Kini Agus Hamdani dipercaya sebagai Ketua di komunitas yang baru
berusia 6 tahun tersebut. Kiprahnya sebagai pimpinan Forkis semakin
menguat ketika dirinya berhasil menggebrak kegiatan berkesenian
bertajuk Cimahi, Art and Photography Exhibiton yang mendapat
dukungan penuh dari Diskopindagtan Pemerintah Kota Cimahi.

Acara bertema Save Our Cultural Heritage yang berlangsung di gedung


tua peninggalan Belanda yang kini lebih dikenal dengan sebutan The
Historich tersebut berlangsung dengan meriah dan sukses. Beberapa
seniman Forkis dan seniman dari luar kota ikut memeriahkan acara
pameran seni rupa tersebut. Tercatat ada beberapa nama seniman Forkis
yang terlibat dalam ajang pameran seni rupa tersebut, seperti Agus
Hamdani, Bahar Malaka, Hamdani, Bambang Sumantri, Muhammad Nur,
Ade Gombloh Mulyana alias Moel, dan Teddy Suchyar.

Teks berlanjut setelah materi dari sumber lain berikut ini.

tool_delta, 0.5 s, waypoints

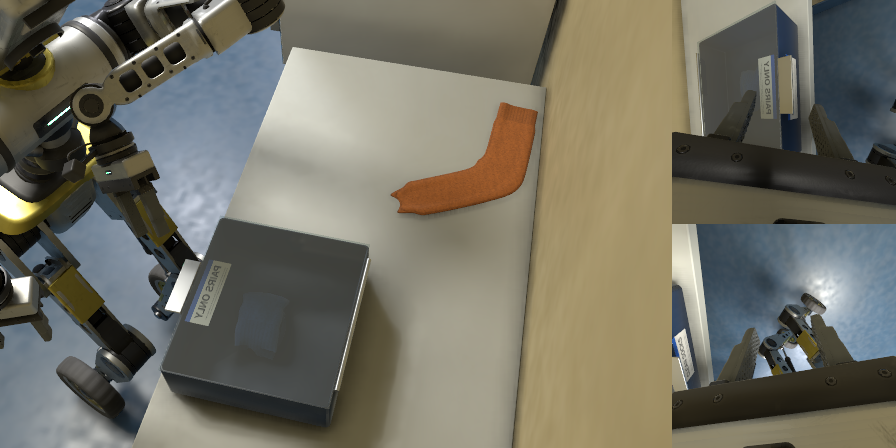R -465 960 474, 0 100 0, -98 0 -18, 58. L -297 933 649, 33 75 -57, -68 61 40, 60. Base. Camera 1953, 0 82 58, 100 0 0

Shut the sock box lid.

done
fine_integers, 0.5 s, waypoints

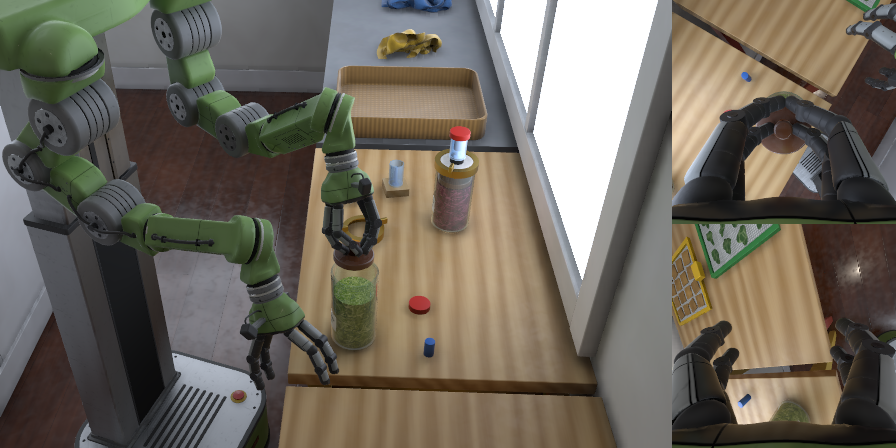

Selain itu, beberapa pelukis dari luar Cimahi juga ikut memeriahkan ajang
pameran tersebut. Beberapa nama pelukis seperti Olla Manelo (pelukis
wanita asal Bandung), Budi Baksil (Bandung), E.B. Wahyuno (Gunung
Kidul, Jogjakarta), Ardiyan Syah (Madura) dan Balchi Bara (Tegal, Jawa
Tengah) turut serta memajang karyanya di sana.
Pada perhelatan yang terbilang cukup akbar tersebut, Agus Hamdani
bersama Bahar Malaka, Bambang Sumantri, Muhammad Nur dan hamdani
(semuanya anggota Forkis) berhasil mendapat penghargaan dari ORI
(Original Record Indonesia) yang berada dalam naungan yayasan Prestasi
Anak Bangsa, karena berhasil memecahkan rekor melukis 5 menit secara
bersama-sama dengan objek lukisan berupa Jembatan Pemkot Cimahi
secara terbalik.
Kegiatan lainnya berupa pameran foto dan lomba fotografi yang
dimeriahkan beberapa fotografer Cimahi dan Kota Bandung, seperti Toto
Sugiarto, Lia Wantu, Feari Krisna, Risma Trisdiyanti, Godam Pratama,
Tatang Sukarna, Iwan, Yonathan Dwi Prasetya dan lain-lain.